Marcus drops beer can. Beer gets into carpet forming a dark stain. Marcus gets up and walks into adjoining kitchen. Tina gets up to follow him.

INT. KITCHEN

Lights are flickering. The fridge and stove is a black stainless steel with complementing black cabinets. Marcus walks over to sink by the fridge. Rays from the sun creep in from slight open curtains. Marcus opens cabinet under sink to grab rag. Tina stands in front of him.

TINA

What’s wrong with you

MARCUS

(mumbles)

I’m tired.

TINA

Of what? You skipped out on work.

Marcus waves hand between the two of them.

MARCUS

(yelling)

This! I’m tired of this.

Marcus looks away, squeezing rag. Tina looks at his face, tears in her eyes.

FADE OUT

I decided to challenge myself and write the scene as a script. It’s been awhile since I tried my hand at script writing, and the inability to set the format is, for lack of better words, off- putting. Either way, I hope you enjoyed this short little scene.

 

Formula to Happiness

Day # 18: Write a free form poem about “the formula for happiness”

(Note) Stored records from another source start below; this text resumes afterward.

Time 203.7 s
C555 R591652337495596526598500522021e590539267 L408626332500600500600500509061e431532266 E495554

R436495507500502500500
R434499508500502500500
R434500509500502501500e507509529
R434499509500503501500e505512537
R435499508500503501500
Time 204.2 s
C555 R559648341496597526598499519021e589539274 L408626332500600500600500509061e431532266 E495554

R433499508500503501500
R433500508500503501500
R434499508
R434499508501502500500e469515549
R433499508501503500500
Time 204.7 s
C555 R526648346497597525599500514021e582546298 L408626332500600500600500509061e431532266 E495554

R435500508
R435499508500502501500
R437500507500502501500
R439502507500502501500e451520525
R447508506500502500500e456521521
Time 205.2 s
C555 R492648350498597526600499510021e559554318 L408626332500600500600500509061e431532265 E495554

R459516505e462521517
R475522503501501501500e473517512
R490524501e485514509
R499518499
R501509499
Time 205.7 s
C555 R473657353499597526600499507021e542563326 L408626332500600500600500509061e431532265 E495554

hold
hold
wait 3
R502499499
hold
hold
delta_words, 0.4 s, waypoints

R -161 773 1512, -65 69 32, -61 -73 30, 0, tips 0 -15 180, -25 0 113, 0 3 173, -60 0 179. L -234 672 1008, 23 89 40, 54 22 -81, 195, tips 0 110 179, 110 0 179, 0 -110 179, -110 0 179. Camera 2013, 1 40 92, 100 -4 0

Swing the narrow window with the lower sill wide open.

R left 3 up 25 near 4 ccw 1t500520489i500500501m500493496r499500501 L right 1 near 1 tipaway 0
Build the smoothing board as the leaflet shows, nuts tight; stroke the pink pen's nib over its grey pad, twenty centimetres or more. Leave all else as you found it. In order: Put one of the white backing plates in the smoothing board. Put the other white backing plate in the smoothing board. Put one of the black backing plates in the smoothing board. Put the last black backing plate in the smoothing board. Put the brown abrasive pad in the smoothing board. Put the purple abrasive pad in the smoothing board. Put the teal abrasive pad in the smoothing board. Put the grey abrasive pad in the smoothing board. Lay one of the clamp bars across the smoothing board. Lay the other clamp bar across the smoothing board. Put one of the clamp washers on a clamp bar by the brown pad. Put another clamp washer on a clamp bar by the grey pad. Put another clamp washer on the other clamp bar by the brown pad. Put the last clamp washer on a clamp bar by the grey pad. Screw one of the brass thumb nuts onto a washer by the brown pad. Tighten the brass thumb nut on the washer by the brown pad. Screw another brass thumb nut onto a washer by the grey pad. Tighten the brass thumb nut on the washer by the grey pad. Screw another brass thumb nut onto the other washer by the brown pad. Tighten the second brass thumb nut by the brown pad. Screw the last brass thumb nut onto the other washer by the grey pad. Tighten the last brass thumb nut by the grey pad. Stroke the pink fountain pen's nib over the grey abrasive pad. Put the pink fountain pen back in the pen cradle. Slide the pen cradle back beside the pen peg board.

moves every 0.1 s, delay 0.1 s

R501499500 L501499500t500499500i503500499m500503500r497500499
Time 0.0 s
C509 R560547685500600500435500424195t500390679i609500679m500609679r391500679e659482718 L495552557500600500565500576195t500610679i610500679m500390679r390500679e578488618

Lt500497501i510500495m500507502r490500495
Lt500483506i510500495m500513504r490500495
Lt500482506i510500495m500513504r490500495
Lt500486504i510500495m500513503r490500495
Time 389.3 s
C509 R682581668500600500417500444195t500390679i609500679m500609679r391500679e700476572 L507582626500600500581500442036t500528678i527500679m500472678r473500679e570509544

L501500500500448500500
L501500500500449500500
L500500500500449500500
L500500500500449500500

Happiness; such a vast and often arbitrary concept.

It’s a sea, so many canals and twists to take.

It’s easy for one to float aimlessly through it’s vastness.

But what is the formula for grasping “happiness”?

Understand, happiness doesn’t have a set end goal.

“Floating aimlessly”; it’s not really a bad thing.

The beauty in most things is in the journey.

In going about the sea’s vastness, you see so many things.

There’ll be some experiences that you don’t enjoy,

there’ll be far more that you do. Each will be a lesson.

The formula for happiness also involves growth,

this growth comes from the lesson learned by the journey.

Happiness comes from how one takes in the lessons.

An experience can be good or bad, based on the individual’s mindset.

A positive outlook is indicative of a positive experience.